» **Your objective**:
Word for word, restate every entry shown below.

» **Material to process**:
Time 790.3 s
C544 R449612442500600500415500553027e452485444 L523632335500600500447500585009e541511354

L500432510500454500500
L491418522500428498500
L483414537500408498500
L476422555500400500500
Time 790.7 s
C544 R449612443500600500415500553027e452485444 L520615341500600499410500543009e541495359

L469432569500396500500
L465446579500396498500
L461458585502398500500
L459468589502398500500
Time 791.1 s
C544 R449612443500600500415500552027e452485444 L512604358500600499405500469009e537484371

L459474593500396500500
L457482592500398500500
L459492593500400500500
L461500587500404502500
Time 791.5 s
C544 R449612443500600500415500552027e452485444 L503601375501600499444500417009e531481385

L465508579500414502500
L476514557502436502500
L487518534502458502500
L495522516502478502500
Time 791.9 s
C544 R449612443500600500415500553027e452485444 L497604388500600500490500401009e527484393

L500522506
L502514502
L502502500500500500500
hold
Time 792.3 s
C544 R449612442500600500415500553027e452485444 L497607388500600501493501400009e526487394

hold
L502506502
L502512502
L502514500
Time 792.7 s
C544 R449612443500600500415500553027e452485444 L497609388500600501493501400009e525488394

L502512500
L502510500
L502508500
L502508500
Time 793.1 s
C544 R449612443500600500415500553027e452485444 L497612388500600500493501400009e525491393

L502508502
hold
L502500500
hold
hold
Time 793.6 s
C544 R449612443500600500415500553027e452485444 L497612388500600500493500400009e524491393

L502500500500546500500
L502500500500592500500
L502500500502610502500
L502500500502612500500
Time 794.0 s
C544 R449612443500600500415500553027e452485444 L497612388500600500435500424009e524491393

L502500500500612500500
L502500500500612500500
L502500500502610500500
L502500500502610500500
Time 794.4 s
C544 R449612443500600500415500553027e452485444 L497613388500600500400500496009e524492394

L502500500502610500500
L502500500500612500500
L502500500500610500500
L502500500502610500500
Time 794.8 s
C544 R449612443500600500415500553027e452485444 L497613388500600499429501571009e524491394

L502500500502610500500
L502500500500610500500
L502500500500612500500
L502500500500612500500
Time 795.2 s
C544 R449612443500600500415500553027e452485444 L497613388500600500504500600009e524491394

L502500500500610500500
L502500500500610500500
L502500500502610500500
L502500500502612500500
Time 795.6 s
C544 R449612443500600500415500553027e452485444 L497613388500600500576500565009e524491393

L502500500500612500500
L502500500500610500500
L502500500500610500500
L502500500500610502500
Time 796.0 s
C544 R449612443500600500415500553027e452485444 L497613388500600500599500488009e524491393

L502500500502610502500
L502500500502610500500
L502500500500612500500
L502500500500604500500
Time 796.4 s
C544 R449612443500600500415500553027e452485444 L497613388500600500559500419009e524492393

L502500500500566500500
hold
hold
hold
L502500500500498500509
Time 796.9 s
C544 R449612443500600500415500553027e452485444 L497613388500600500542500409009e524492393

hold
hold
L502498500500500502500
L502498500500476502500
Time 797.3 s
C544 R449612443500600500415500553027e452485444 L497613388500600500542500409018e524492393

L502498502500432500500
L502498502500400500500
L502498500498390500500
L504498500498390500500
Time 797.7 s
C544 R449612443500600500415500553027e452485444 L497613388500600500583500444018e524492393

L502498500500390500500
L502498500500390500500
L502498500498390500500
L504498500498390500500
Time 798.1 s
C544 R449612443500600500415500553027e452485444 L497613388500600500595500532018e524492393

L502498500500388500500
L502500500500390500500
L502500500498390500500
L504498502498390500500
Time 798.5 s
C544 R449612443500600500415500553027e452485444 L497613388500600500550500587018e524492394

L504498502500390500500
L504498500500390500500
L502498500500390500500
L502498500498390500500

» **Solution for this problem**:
Time 790.3 s
C544 R449612442500600500415500553027e452485444 L523632335500600500447500585009e541511354

L500432510500454500500
L491418522500428498500
L483414537500408498500
L476422555500400500500
Time 790.7 s
C544 R449612443500600500415500553027e452485444 L520615341500600499410500543009e541495359

L469432569500396500500
L465446579500396498500
L461458585502398500500
L459468589502398500500
Time 791.1 s
C544 R449612443500600500415500552027e452485444 L512604358500600499405500469009e537484371

L459474593500396500500
L457482592500398500500
L459492593500400500500
L461500587500404502500
Time 791.5 s
C544 R449612443500600500415500552027e452485444 L503601375501600499444500417009e531481385

L465508579500414502500
L476514557502436502500
L487518534502458502500
L495522516502478502500
Time 791.9 s
C544 R449612443500600500415500553027e452485444 L497604388500600500490500401009e527484393

L500522506
L502514502
L502502500500500500500
hold
Time 792.3 s
C544 R449612442500600500415500553027e452485444 L497607388500600501493501400009e526487394

hold
L502506502
L502512502
L502514500
Time 792.7 s
C544 R449612443500600500415500553027e452485444 L497609388500600501493501400009e525488394

L502512500
L502510500
L502508500
L502508500
Time 793.1 s
C544 R449612443500600500415500553027e452485444 L497612388500600500493501400009e525491393

L502508502
hold
L502500500
hold
hold
Time 793.6 s
C544 R449612443500600500415500553027e452485444 L497612388500600500493500400009e524491393

L502500500500546500500
L502500500500592500500
L502500500502610502500
L502500500502612500500
Time 794.0 s
C544 R449612443500600500415500553027e452485444 L497612388500600500435500424009e524491393

L502500500500612500500
L502500500500612500500
L502500500502610500500
L502500500502610500500
Time 794.4 s
C544 R449612443500600500415500553027e452485444 L497613388500600500400500496009e524492394

L502500500502610500500
L502500500500612500500
L502500500500610500500
L502500500502610500500
Time 794.8 s
C544 R449612443500600500415500553027e452485444 L497613388500600499429501571009e524491394

L502500500502610500500
L502500500500610500500
L502500500500612500500
L502500500500612500500
Time 795.2 s
C544 R449612443500600500415500553027e452485444 L497613388500600500504500600009e524491394

L502500500500610500500
L502500500500610500500
L502500500502610500500
L502500500502612500500
Time 795.6 s
C544 R449612443500600500415500553027e452485444 L497613388500600500576500565009e524491393

L502500500500612500500
L502500500500610500500
L502500500500610500500
L502500500500610502500
Time 796.0 s
C544 R449612443500600500415500553027e452485444 L497613388500600500599500488009e524491393

L502500500502610502500
L502500500502610500500
L502500500500612500500
L502500500500604500500
Time 796.4 s
C544 R449612443500600500415500553027e452485444 L497613388500600500559500419009e524492393

L502500500500566500500
hold
hold
hold
L502500500500498500509
Time 796.9 s
C544 R449612443500600500415500553027e452485444 L497613388500600500542500409009e524492393

hold
hold
L502498500500500502500
L502498500500476502500
Time 797.3 s
C544 R449612443500600500415500553027e452485444 L497613388500600500542500409018e524492393

L502498502500432500500
L502498502500400500500
L502498500498390500500
L504498500498390500500
Time 797.7 s
C544 R449612443500600500415500553027e452485444 L497613388500600500583500444018e524492393

L502498500500390500500
L502498500500390500500
L502498500498390500500
L504498500498390500500
Time 798.1 s
C544 R449612443500600500415500553027e452485444 L497613388500600500595500532018e524492393

L502498500500388500500
L502500500500390500500
L502500500498390500500
L504498502498390500500
Time 798.5 s
C544 R449612443500600500415500553027e452485444 L497613388500600500550500587018e524492394

L504498502500390500500
L504498500500390500500
L502498500500390500500
L502498500498390500500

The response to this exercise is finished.